Operators

This documentation is for an out-of-date version of Apache Flink. We recommend you use the latest stable version.

Operators transform one or more DataStreams into a new DataStream. Programs can combine multiple transformations into sophisticated dataflow topologies.

DataStream Transformations
Functions

DataStream Transformations

DataStream programs in Flink are regular programs that implement transformations on data streams (e.g., mapping, filtering, reducing). Please see operators for an overview of the available stream transformations in Python DataStream API.

Functions

Most transformations require a user-defined function as input to define the functionality of the transformation. The following describes different ways of defining user-defined functions.

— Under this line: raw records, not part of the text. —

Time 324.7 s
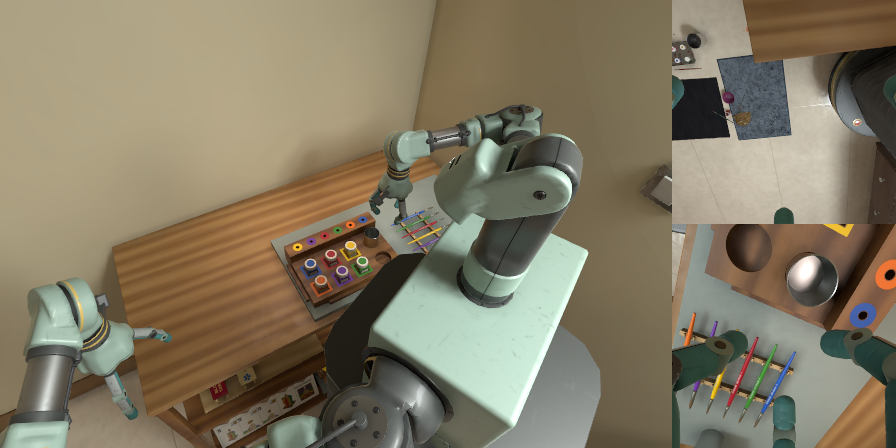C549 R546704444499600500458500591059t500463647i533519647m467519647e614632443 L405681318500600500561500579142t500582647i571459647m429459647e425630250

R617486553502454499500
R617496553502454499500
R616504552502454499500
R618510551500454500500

Implementing Function Interfaces

Different Function interfaces are provided for different transformations in the Python DataStream API. For example, MapFunction is provided for the map transformation, FilterFunction is provided for the filter transformation, etc. Users can implement the corresponding Function interface according to the type of the transformation. Take MapFunction for instance:

# Implementing MapFunction
class MyMapFunction(MapFunction):
    
    def map(self, value):
        return value + 1
        
data_stream = env.from_collection([1, 2, 3, 4, 5], type_info=Types.INT())
mapped_stream = data_stream.map(MyMapFunction(), output_type=Types.INT())

Note In Python DataStream API, users can specify the output type information of the transformation explicityly. If not specified, the output type will be Types.PICKLED_BYTE_ARRAY so that data will be in a form of byte array generated by the pickle seriallizer. For more details about the Pickle Serialization, please refer to DataTypes.

Lambda Function

As shown in the following example, all the transformations can also accept a lambda function to define the functionality of the transformation:

data_stream = env.from_collection([1, 2, 3, 4, 5], type_info=Types.INT())
mapped_stream = data_stream.map(lambda x: x + 1, output_type=Types.INT())

Note Operations ConnectedStream.map() and ConnectedStream.flat_map() do not support lambda function and must accept CoMapFunction and CoFlatMapFunction seperately.

Python Function

Users can also use Python function:

def my_map_func(value):
    return value + 1

data_stream = env.from_collection([1, 2, 3, 4, 5], type_info=Types.INT())
mapped_stream = data_stream.map(my_map_func, output_type=Types.INT())